时间在迅速地溜走,不知不觉已经到了晚上。
阿陵道:“今日的内容就到此为止吧,现在我要回去接着研究你脑里那封印的部分,它近日来活动得很是频繁。不是什么紧要事,不要打扰我,而你今晚也有一场告别宴会吧?”

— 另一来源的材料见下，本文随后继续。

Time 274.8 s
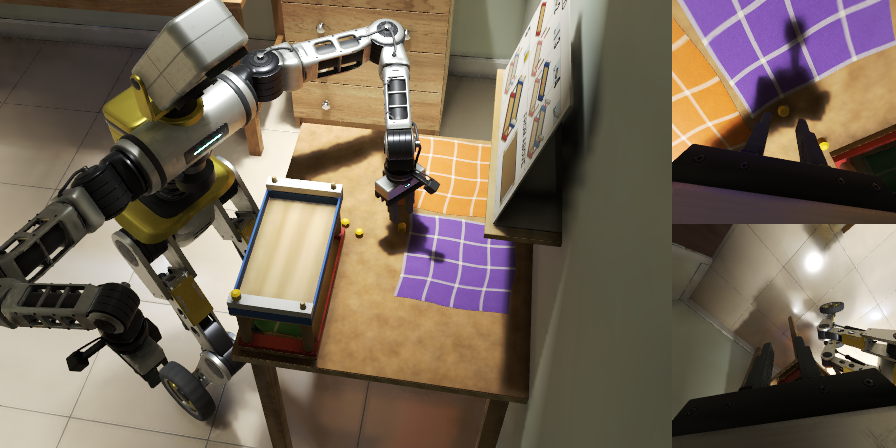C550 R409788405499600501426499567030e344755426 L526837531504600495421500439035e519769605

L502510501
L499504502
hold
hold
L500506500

我从思索中抬起头,整理了一下思路,道:“不错,是我们这一界毕业生的毕业宴会,估计要狠闹一场的。我什么时候可以和你再聊?”
阿陵道:“这几日过后,我会主动找你的。晚上不要喝太多的酒,你也别想靠酒精麻醉自己,有些事情需要去主动面对,而且,我明白告诉你,你的身体酒精无法麻醉,普通的药物也无法对你产生作用。”

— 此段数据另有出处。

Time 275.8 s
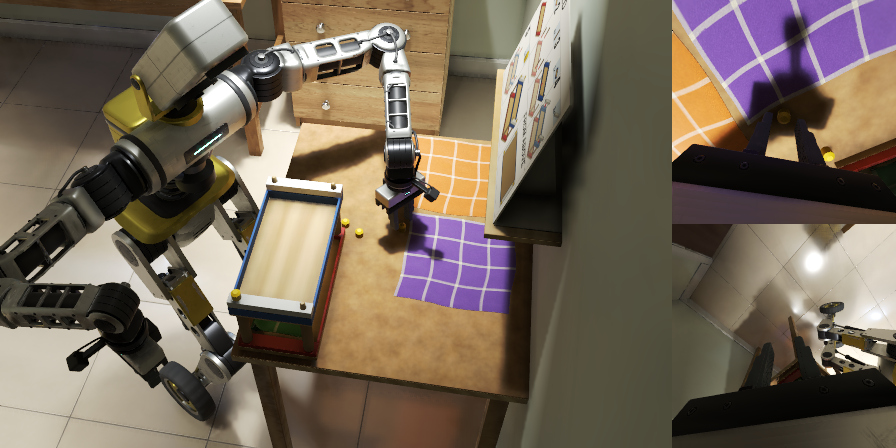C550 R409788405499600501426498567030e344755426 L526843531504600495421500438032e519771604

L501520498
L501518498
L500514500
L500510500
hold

我点头表示知道。阿陵知道我今晚想大醉一场,我本想借机疏散一下连日来苦闷的情绪。不过我醉不倒确是事实。
脑中阿陵的影像逐渐淡去。不过,我知道她就到了我脑中的某一部位,而她出现时散布在我全身的知觉依旧在。
心中忽然无比的充实。
从现在开始,我不再孤单。
……
※※※ 六个小时后。和田科技大学主楼楼顶。
头痛欲裂,我挣扎着使自己好受一些。很恨自己,酒精依旧不对我的神经起作用,从来不知道醉是一种什么感觉。
天亮还早着,汹涌的海风从不远处吹来,将腥潮的气息吹打在脸上,胸口上。楼顶四角几面彩旗呼拉拉地扑展着。

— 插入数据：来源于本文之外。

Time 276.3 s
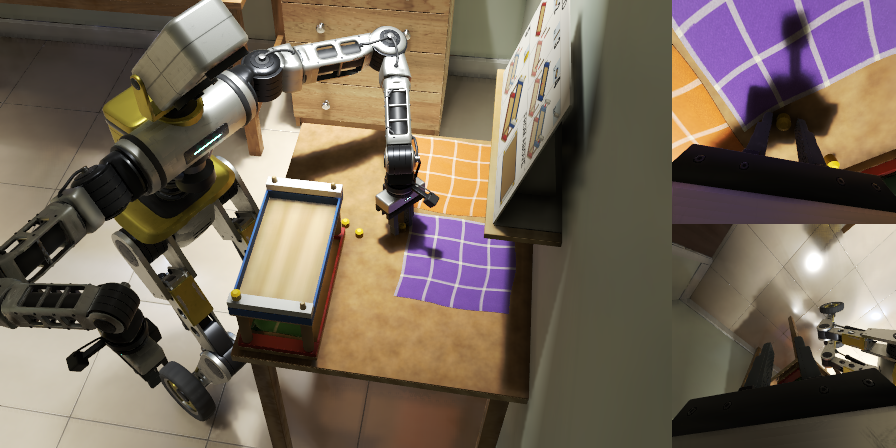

我成大字形躺在楼顶粗糙冰凉的地板上,仰望着达勒姆星特有的青灰色天空。银联在此一百多年的开发还是没有彻底改变这里的环境,虽说已不再是原来那辐射肆虐的死星,大地上也能看见一些绿色的植物,可要达到母星地球那样的标准还不知要经过多少代人的努力。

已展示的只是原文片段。